IFS implementation guide: phases, best practices and pitfalls

EX EX10 Team · November 28, 2025 · 8 min read

A successful IFS implementation runs through six phases — discover, design, build, migrate & test, go-live, and adopt — with a standard-first mindset that minimises customisation and protects your future upgrade path.

Key takeaways
  • Adopt standard IFS first; customise only for lasting advantage.
  • Adoption, not go-live, is the real measure of success.
  • Clean architecture today is what keeps future upgrades cheap.

The phases of an IFS implementation

Most IFS programmes follow a recognisable lifecycle.
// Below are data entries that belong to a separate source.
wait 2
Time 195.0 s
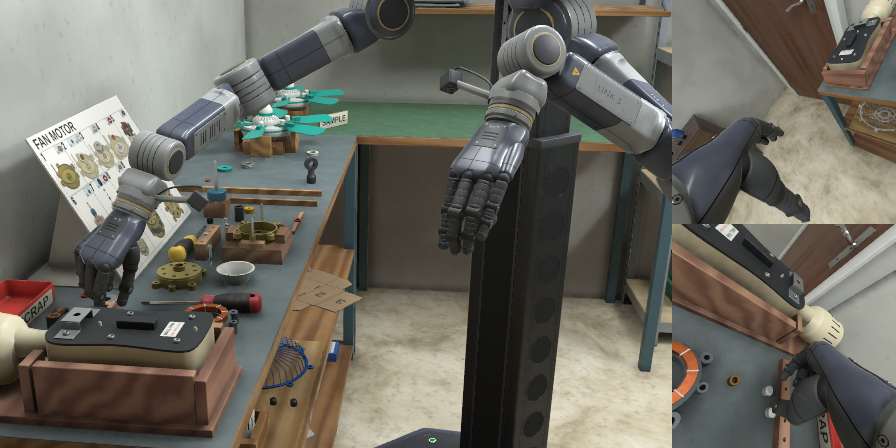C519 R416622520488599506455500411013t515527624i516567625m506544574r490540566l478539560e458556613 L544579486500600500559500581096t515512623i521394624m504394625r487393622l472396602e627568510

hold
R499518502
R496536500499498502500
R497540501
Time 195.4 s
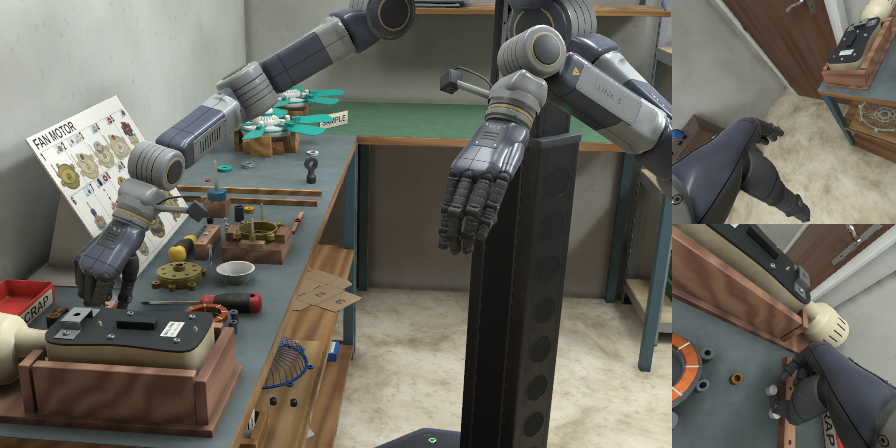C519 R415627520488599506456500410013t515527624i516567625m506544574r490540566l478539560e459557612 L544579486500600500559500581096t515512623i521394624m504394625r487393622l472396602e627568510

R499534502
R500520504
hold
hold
The detail varies by scope, but the shape is consistent — and skipping steps is where risk creeps in.

Best practices

The habits that separate smooth implementations from troubled ones:

  • Map your processes to standard IFS before designing customisations
  • Keep an upgrade-friendly, well-documented architecture
  • Treat data migration as a first-class workstream, not an afterthought
  • Invest in training and change management for real adoption

Common pitfalls

And the traps to avoid:

  • Over-customising instead of adopting standard capability
  • Under-resourcing the internal team and SMEs
  • Leaving testing and data migration too late
  • Measuring success by go-live date alone

Step by step

  1. 1

    Discover & design

    Agree scope, map processes to standard IFS, and produce an upgrade-friendly solution architecture.

  2. 2

    Build & configure

    Configure first; customise only where it creates lasting advantage.

  3. 3

    Migrate & test

    Run structured data migration and layered testing (unit, process, UAT).

  4. 4

    Go-live

    Execute a controlled cutover with clear readiness criteria and hypercare.

  5. 5

    Adopt

    Train, support and reinforce so the organisation truly adopts IFS.
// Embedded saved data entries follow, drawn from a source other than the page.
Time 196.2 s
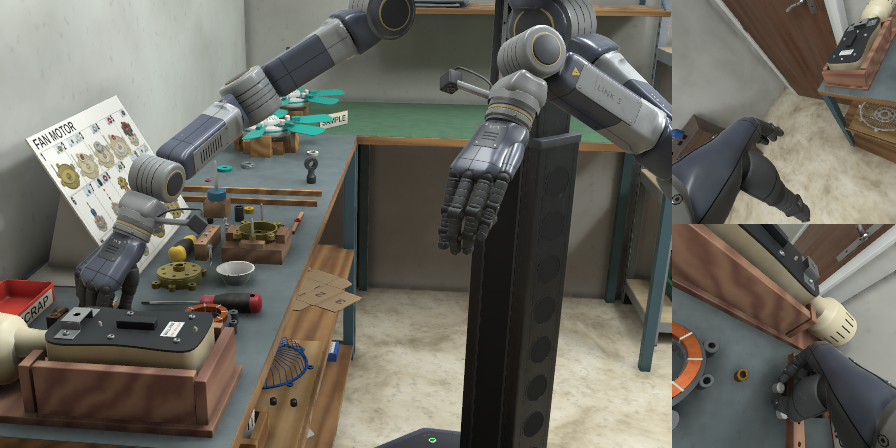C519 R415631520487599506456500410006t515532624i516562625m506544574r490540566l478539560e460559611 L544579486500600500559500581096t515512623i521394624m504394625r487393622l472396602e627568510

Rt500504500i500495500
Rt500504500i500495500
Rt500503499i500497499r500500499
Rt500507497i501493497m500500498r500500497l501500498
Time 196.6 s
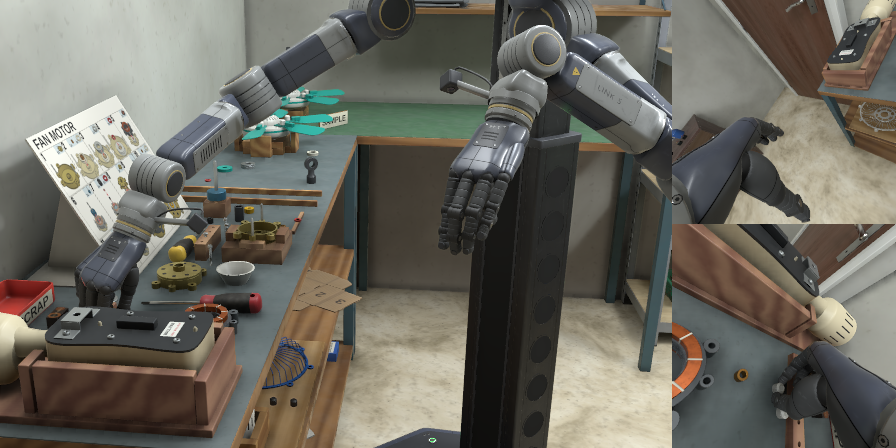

Frequently asked questions

How long does an IFS implementation take?

A focused single-site rollout can take a few months; multi-entity, multi-site global programmes take longer. Scope, modules and data complexity are the main drivers.

What is the biggest cause of IFS implementation failure?

Over-customisation and weak governance, followed by underestimated data and integration work. A standard-first approach with strong governance prevents most issues.